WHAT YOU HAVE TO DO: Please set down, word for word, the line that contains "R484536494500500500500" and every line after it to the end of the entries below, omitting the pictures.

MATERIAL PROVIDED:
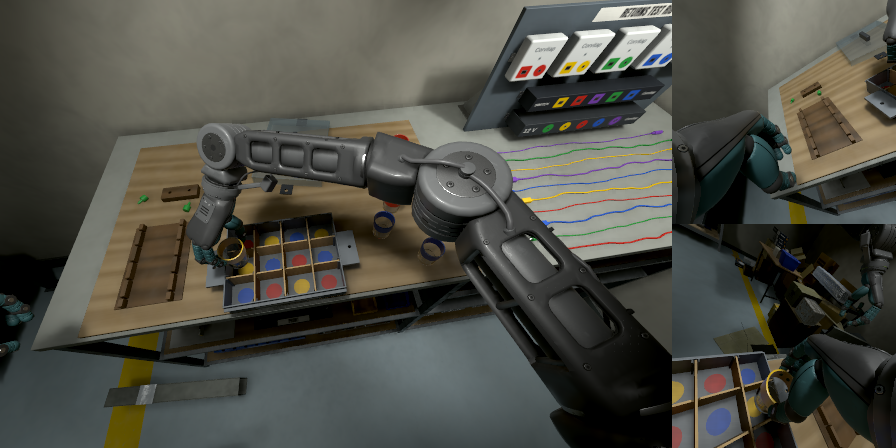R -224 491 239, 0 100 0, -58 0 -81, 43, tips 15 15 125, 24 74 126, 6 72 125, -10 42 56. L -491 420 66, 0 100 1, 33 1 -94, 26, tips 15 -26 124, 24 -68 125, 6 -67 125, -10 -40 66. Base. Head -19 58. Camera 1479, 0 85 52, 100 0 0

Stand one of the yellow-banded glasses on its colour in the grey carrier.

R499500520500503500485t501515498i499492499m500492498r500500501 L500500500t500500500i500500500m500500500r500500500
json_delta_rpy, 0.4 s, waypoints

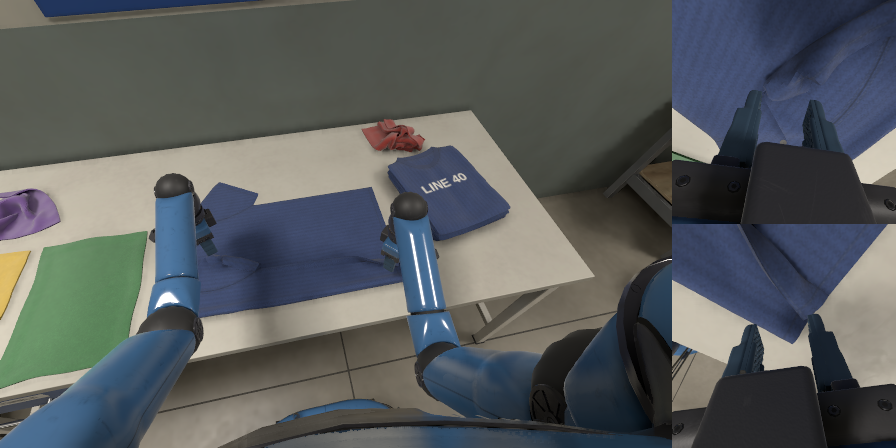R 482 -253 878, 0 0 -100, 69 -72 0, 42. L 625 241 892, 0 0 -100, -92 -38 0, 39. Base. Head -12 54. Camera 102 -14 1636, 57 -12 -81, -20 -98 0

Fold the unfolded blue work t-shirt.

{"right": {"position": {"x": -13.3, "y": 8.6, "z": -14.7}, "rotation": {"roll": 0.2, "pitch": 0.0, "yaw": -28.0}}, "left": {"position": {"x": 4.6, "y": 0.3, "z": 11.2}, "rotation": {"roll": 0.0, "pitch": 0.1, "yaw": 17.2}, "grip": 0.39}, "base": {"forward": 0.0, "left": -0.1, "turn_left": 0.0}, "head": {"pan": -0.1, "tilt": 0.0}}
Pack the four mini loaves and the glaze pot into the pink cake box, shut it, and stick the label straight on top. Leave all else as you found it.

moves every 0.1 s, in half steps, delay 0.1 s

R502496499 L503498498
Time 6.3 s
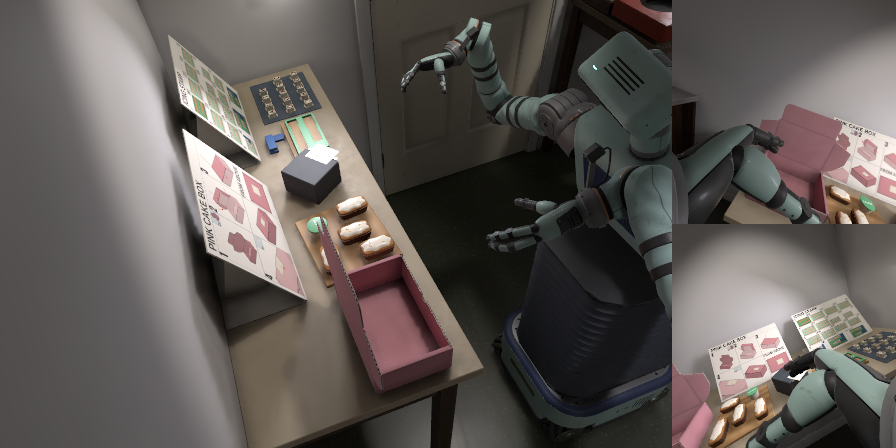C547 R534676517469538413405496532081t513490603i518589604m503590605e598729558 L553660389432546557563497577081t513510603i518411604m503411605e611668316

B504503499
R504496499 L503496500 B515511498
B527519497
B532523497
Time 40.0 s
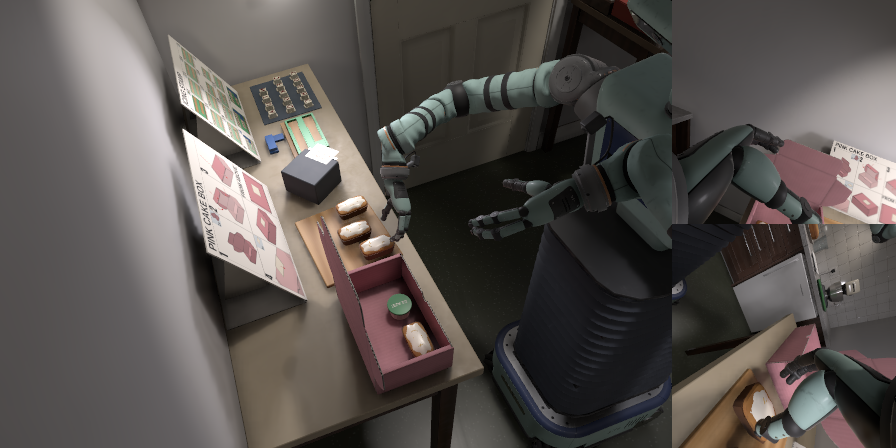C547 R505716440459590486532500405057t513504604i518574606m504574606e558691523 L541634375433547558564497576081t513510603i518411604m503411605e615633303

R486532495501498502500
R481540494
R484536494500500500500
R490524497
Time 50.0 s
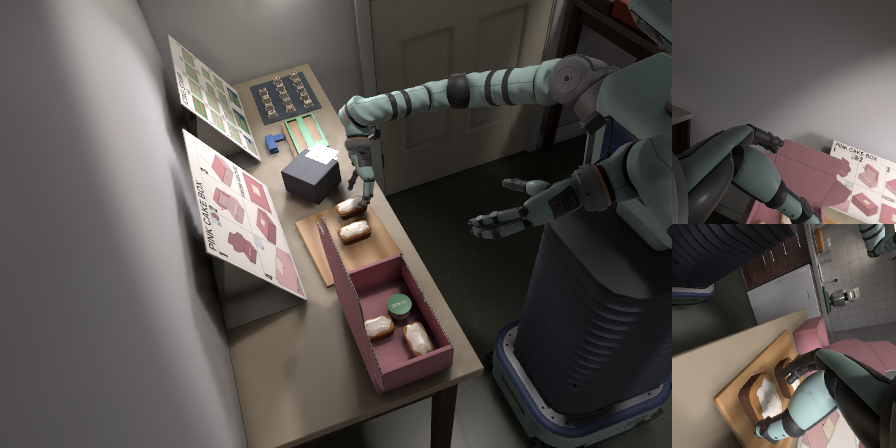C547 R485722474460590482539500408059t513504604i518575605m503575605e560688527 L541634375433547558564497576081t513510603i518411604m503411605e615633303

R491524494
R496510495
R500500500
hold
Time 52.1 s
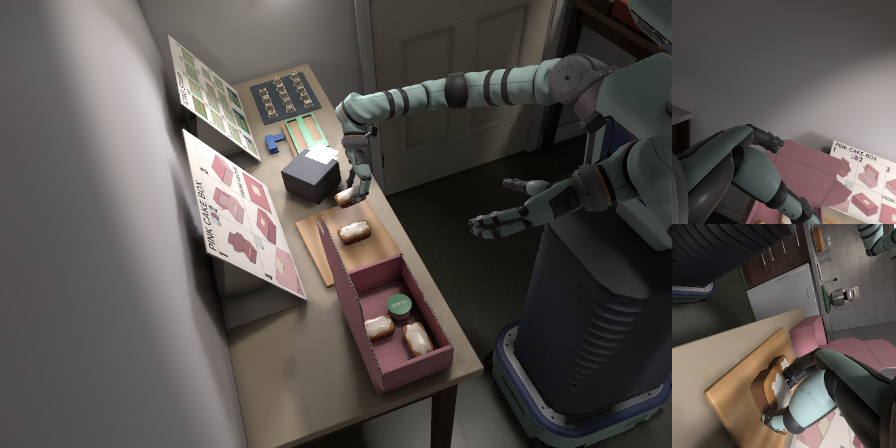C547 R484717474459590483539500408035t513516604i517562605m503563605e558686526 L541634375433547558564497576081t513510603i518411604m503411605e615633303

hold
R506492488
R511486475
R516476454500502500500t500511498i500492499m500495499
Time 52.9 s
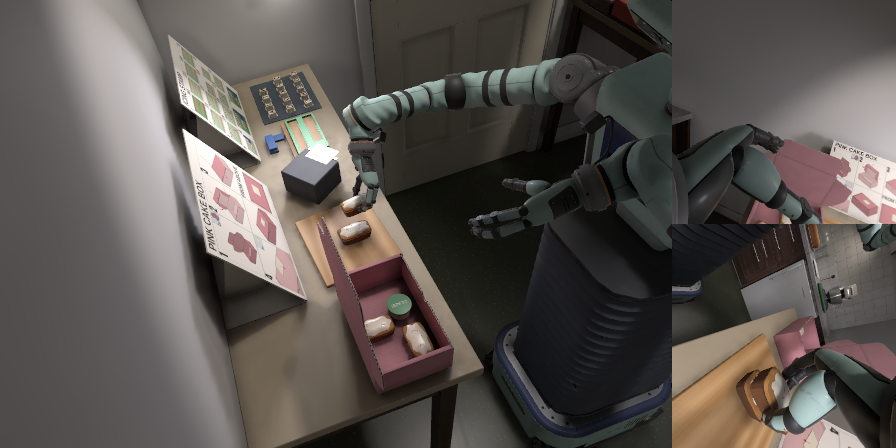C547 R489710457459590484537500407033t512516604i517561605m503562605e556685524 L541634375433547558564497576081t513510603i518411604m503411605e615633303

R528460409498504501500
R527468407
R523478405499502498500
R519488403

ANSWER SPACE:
R484536494500500500500
R490524497
Time 50.0 s
C547 R485722474460590482539500408059t513504604i518575605m503575605e560688527 L541634375433547558564497576081t513510603i518411604m503411605e615633303

R491524494
R496510495
R500500500
hold
Time 52.1 s
C547 R484717474459590483539500408035t513516604i517562605m503563605e558686526 L541634375433547558564497576081t513510603i518411604m503411605e615633303

hold
R506492488
R511486475
R516476454500502500500t500511498i500492499m500495499
Time 52.9 s
C547 R489710457459590484537500407033t512516604i517561605m503562605e556685524 L541634375433547558564497576081t513510603i518411604m503411605e615633303

R528460409498504501500
R527468407
R523478405499502498500
R519488403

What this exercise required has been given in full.